March 18, 2012

Colored Kitchen Cabinetry

Kitchen Cabinets: From DIY to Lux


We’re going to offend quite a few of our readers here, but we’re going to take the leap because we tend to be brutally honest:

We’re tired of white kitchens.

Sure, some of it could be the result of the fact that we’ve been a little color-happy lately. As we’ve mentioned in a bunch of recent articles, color’s everywhere. We’re seeing it on the runway, the streets of London, in furniture, and in textiles for the home. And now we’re thrilled to be seeing it in kitchens in the form of colored cabinetry.

We went through our current Bungalux listings and some of our favorite blogs and pulled some kitchens to show this trend. A few things to note:

First of all, unlike most things in life, less can be more when it comes to colored kitchen cabinetry. (And, as we’ve mentioned, all color.) If you have a large kitchen, you don’t have to paint or stain all of your woodwork a great green or lilac. You may want to pick a section so it doesn’t become too overpowering.

Secondly, colored cabinetry often looks best if you use it with a neutral marble or Caeserstone countertop.

Thirdly, and perhaps most importantly, often times it’s best to choose a slightly off neutral color as opposed to something too bright you may tire of. We like the Restoration Hardware neutral paint colors (think their greens, greys, and light blues … Alex used a color out of their Silver Sage collection for her last beach house). If you’re more daring or want to go on the darker side, check out Farrow and Ball. Their Cook’s Blue, Stone Blue, and Down Pipe are all good options for the right room.

We suspect most of our readers who want to incorporate this trend into their house will probably opt to have someone else do it for you or will purchase already-stained , but for those of you who are particularly crafty, below are some DIY tips.

Oh, and let’s see your own painted kitchen cabinets and feel free to leave us comments below if you’ve done it before.
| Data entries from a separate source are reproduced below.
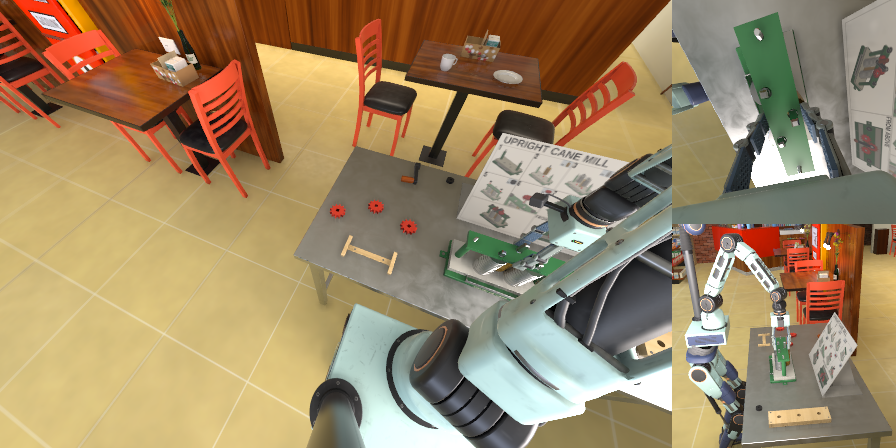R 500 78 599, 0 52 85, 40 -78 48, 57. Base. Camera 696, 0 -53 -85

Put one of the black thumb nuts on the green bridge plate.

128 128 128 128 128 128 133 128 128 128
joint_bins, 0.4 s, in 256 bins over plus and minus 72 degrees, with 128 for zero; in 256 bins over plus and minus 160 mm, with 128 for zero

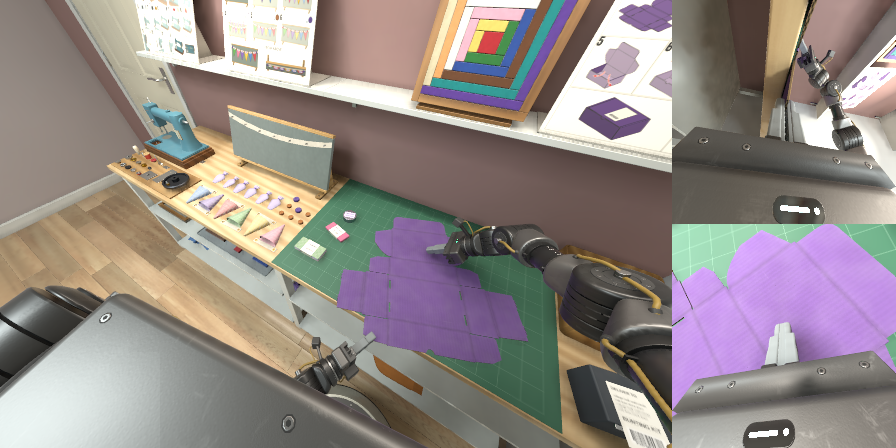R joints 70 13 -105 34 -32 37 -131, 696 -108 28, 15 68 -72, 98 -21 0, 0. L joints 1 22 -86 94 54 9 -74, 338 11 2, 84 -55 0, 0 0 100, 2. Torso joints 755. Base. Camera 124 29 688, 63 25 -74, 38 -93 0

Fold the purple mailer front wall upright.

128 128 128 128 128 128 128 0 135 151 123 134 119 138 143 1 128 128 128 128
DIY: Painted Kitchen Cabinetry:
1. Pick a color. Just like you have to test out a lot of potential boyfriends or girlfriends before choosing the perfect one (we’re still sampling!) you have to pull a lot of different color samples before choosing. Important: You should bring a drawer to your favorite paint specialty shop to get guidance as to what kind of paint you’ll need.
2. Painting your cabinetry is the perfect time to change out your hardware as well. Make sure you know exactly how wide holes are apart for your hardware. If you’re going to be changing hardware, buy wood filler to fill existing hardware holes.
3. Clean your drawers. Believe us, they’re probably long overdue for this anyways.
4. Remove the hinges and hardware. Keep everything in place and label them so you know what belongs to what. Lay your drawers out on a drop cloth which you will use for painting.
5. Fill the holes with wood filler if you’re changing the hardware size.
6. If your cabinets are really shiny or glossy, we recommend running an electric sander over the cabinetry. If your cabinets are matte (a la a cutting board), they probably won’t need it and you can skip this step. Believe it or not, we’ve electronically sanded before, and it’s not necessarily a fun process. You can typically rent a sander from Home Depot. That’s what we did.
7. Prime the cabinetry. Do not skip this step, even if you’re going from light to dark. Choose an oil-based primer. You can apply it with a roller and use a paint brush to get to those crevices the roller misses. This is also an opportune time to point out that you should get more brushes and rollers than you think you need. They get paint-stained quickly, and the last thing you’ll want to do is have to go to Home Depot mid-job. By that point we assure you you’ll want to be sipping an Ivy Gimlet while your paint dries, not fighting for spots in the HD parking lot.
8. Paint. You’ll need two coats of latex paint (semi-gloss). Use a high quality wool or polyester roller. Also, you will need a angle-tipped brush to get in tough-to-reach spots.
9. Patience is, indeed, a virtue. We suggest you wait four to five days before rehanging your doors. What does that mean? An excuse to not cook and try four new restaurants you’ve been dying to try. (DIY did save you money after all.)
10. Rehang your doors, slip in drawers, and add hardware. Be fastidious in measuring for your hardware.